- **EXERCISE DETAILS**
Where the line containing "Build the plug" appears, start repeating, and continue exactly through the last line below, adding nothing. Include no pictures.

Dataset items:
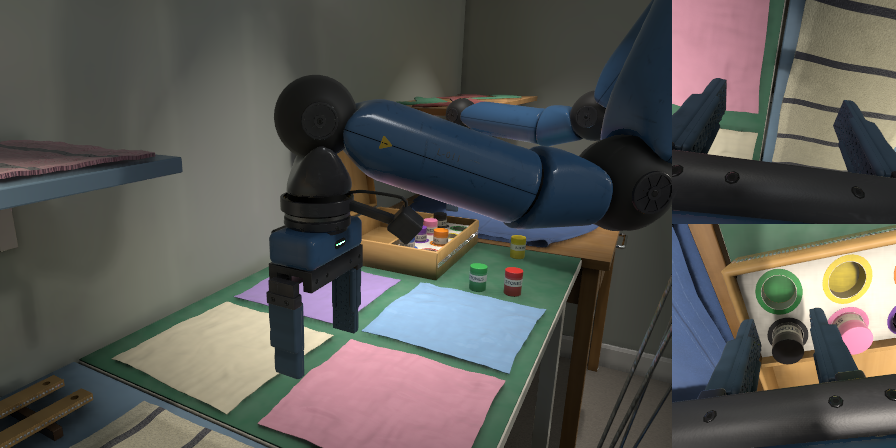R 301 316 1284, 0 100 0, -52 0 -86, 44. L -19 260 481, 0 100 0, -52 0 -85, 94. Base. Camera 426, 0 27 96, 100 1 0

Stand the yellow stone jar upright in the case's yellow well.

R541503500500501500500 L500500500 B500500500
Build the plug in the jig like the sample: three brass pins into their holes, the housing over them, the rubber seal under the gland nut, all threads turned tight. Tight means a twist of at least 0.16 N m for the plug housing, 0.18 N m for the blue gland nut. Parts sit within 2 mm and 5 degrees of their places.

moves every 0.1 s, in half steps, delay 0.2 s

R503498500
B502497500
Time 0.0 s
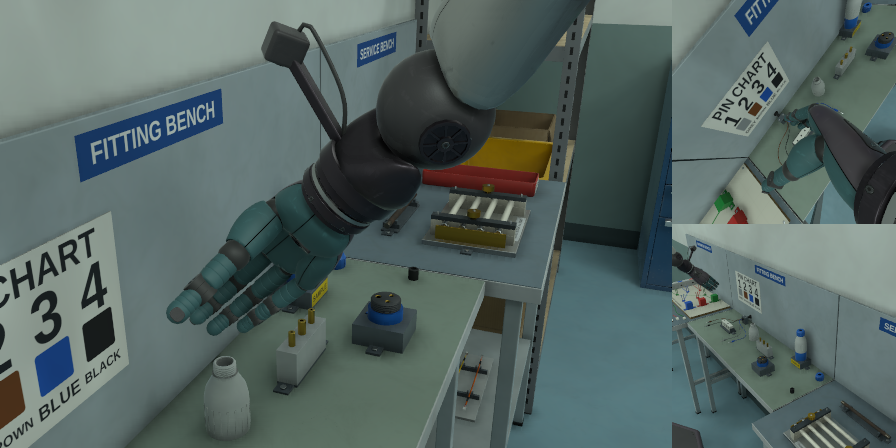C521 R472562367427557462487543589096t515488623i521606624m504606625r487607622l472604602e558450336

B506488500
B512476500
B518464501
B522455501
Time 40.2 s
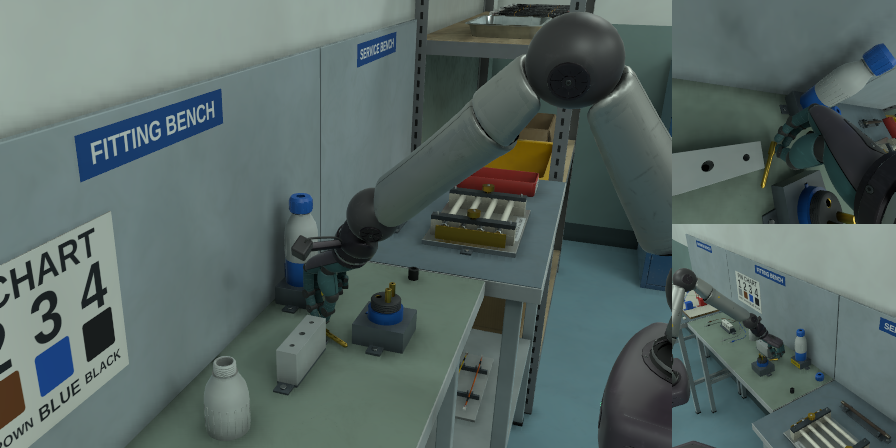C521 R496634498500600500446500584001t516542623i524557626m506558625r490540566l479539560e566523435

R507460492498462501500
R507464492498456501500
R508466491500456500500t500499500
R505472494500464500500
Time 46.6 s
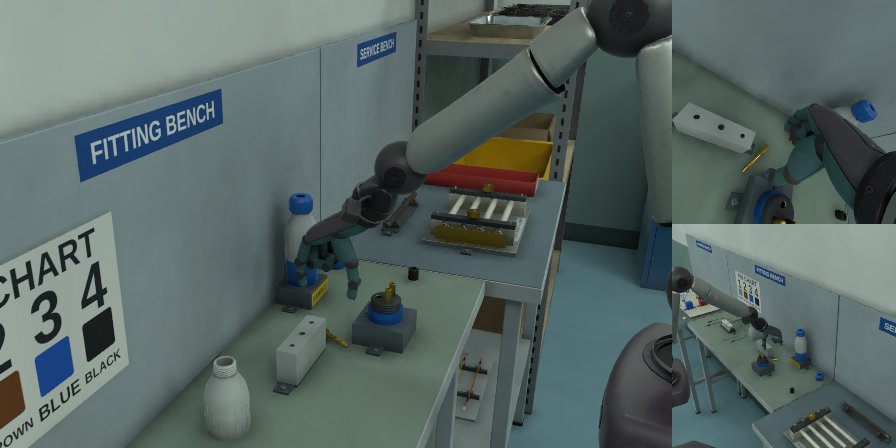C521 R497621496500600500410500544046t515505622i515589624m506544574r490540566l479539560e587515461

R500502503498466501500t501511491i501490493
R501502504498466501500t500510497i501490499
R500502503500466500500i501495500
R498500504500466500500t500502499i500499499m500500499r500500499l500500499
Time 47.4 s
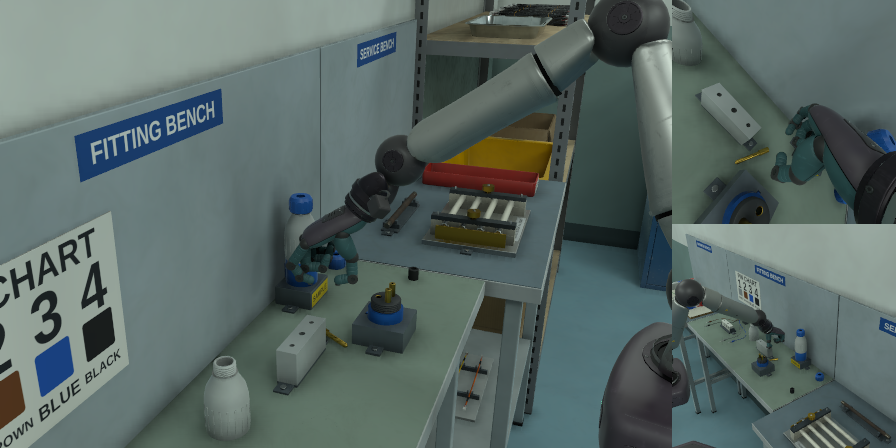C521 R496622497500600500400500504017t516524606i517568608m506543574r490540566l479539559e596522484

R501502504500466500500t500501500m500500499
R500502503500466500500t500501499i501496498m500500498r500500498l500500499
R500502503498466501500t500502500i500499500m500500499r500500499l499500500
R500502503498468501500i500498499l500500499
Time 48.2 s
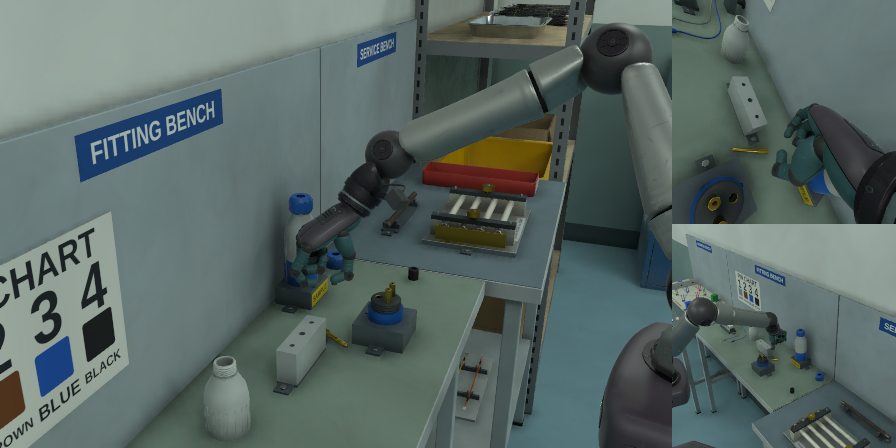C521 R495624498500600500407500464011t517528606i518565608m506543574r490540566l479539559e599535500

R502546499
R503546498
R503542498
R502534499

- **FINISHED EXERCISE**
Build the plug in the jig like the sample: three brass pins into their holes, the housing over them, the rubber seal under the gland nut, all threads turned tight. Tight means a twist of at least 0.16 N m for the plug housing, 0.18 N m for the blue gland nut. Parts sit within 2 mm and 5 degrees of their places.

moves every 0.1 s, in half steps, delay 0.2 s

R503498500
B502497500
Time 0.0 s
C521 R472562367427557462487543589096t515488623i521606624m504606625r487607622l472604602e558450336

B506488500
B512476500
B518464501
B522455501
Time 40.2 s
C521 R496634498500600500446500584001t516542623i524557626m506558625r490540566l479539560e566523435

R507460492498462501500
R507464492498456501500
R508466491500456500500t500499500
R505472494500464500500
Time 46.6 s
C521 R497621496500600500410500544046t515505622i515589624m506544574r490540566l479539560e587515461

R500502503498466501500t501511491i501490493
R501502504498466501500t500510497i501490499
R500502503500466500500i501495500
R498500504500466500500t500502499i500499499m500500499r500500499l500500499
Time 47.4 s
C521 R496622497500600500400500504017t516524606i517568608m506543574r490540566l479539559e596522484

R501502504500466500500t500501500m500500499
R500502503500466500500t500501499i501496498m500500498r500500498l500500499
R500502503498466501500t500502500i500499500m500500499r500500499l499500500
R500502503498468501500i500498499l500500499
Time 48.2 s
C521 R495624498500600500407500464011t517528606i518565608m506543574r490540566l479539559e599535500

R502546499
R503546498
R503542498
R502534499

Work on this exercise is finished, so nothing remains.